Declaration of IndependenceMillions of unmarried people in the U.S. and around the world are targets of discrimination, yet hardly anyone has noticed. It’s time for that to change.

Successful social movements upend fundamental worldviews so that what originally seemed unthinkable to a privileged majority comes to feel ordinary to almost everyone. Although many marginalized groups have still not achieved true equality – as the recent events in Ferguson highlighted for the world – many have still made considerable progress in recent history: African-Americans became property owners, businesspeople, and U.S. President. American women got the vote, and the earnings gap, which shamefully still exists, isn’t as great as it used to be. Gays and lesbians garnered more positive portrayals in popular culture and gained the right to marry in some U.S. states and other countries.

But during the transition from odd to obvious, there’s always push-back. People cling to their worldviews, beliefs that make them feel secure and rooted and right.

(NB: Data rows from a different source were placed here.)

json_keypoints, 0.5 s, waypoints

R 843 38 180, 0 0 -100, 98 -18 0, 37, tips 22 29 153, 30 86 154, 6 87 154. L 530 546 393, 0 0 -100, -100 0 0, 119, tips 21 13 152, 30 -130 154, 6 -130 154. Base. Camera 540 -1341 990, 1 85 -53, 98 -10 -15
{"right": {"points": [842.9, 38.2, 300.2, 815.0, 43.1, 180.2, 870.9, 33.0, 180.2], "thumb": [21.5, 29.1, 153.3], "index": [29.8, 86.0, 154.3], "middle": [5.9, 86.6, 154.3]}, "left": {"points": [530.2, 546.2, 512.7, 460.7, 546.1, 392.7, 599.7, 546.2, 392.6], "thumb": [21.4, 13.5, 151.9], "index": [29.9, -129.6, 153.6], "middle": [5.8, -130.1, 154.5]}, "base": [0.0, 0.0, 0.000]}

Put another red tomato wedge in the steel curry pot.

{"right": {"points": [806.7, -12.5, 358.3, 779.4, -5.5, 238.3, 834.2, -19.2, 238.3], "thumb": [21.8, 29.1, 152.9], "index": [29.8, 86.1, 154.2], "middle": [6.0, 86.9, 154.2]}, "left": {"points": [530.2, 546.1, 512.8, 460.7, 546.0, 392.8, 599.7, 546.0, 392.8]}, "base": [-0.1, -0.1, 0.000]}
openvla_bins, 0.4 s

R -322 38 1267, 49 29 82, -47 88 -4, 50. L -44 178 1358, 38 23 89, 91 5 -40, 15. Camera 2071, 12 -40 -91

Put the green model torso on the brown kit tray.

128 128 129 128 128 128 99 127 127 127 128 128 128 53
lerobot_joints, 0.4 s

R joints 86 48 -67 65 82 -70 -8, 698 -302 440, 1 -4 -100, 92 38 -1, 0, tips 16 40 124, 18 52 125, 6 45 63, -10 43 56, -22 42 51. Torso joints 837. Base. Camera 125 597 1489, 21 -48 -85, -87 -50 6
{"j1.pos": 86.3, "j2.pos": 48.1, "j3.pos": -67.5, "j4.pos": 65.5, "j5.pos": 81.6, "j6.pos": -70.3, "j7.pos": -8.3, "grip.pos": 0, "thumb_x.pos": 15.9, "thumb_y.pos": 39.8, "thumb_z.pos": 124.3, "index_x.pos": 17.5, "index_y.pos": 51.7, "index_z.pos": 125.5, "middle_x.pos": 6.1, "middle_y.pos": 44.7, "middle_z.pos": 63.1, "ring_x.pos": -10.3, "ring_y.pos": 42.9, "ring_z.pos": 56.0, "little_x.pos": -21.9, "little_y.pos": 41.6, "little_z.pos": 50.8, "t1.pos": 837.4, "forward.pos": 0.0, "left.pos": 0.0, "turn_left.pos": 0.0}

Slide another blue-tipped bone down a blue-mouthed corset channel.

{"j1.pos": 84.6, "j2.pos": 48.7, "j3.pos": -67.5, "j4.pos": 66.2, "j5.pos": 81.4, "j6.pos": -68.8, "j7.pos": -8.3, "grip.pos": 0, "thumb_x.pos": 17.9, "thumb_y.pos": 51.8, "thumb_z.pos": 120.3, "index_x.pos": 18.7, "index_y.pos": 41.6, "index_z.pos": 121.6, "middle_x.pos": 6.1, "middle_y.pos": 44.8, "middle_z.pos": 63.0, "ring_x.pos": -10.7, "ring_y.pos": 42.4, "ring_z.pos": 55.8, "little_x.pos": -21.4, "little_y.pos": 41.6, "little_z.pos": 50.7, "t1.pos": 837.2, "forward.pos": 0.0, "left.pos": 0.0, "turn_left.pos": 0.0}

A challenge to those views, even a gently-worded one, is scary.

Odd and scary is the idea that marriage provides invisible and unearned legal, political, and economic privileges to its participants, at the expense of unmarried people. Obviously this discrimination is not as nefarious as, for example, racism has been. But it does exist. It’s even codified: over 1,000 U.S. federal laws favor married people. This factoid becomes even stranger when you consider that today about half the adult population of the U.S. is unmarried (whether due to desire, divorce, death, discriminatory laws, or other life circumstances).

If you find yourself rolling your eyes at the above, saying to yourself that it’s not that big a deal, consider this: For a very long time, men went about their lives confident in the assumption that their ordinary experiences were just that – ordinary. Men were overwhelmingly represented on TV and in newspapers. Men were widely favored in the workplace. Men did not need to realize that women had equally valid perspectives and strengths, which were largely under-represented in dominant discourse. They were overwhelmingly represented on TV and in newspapers. They were widely favored in the workplace. They did not need to realize that women, African-Americans, and other groups had equally valid, but underrepresented, perspectives and strengths. In 1988, Peggy McIntosh, a Wellesley women’s studies scholar, took the lessons she had been teaching about male privilege and turned them on herself, as a white person. Her race, she realized, made her privileged, too.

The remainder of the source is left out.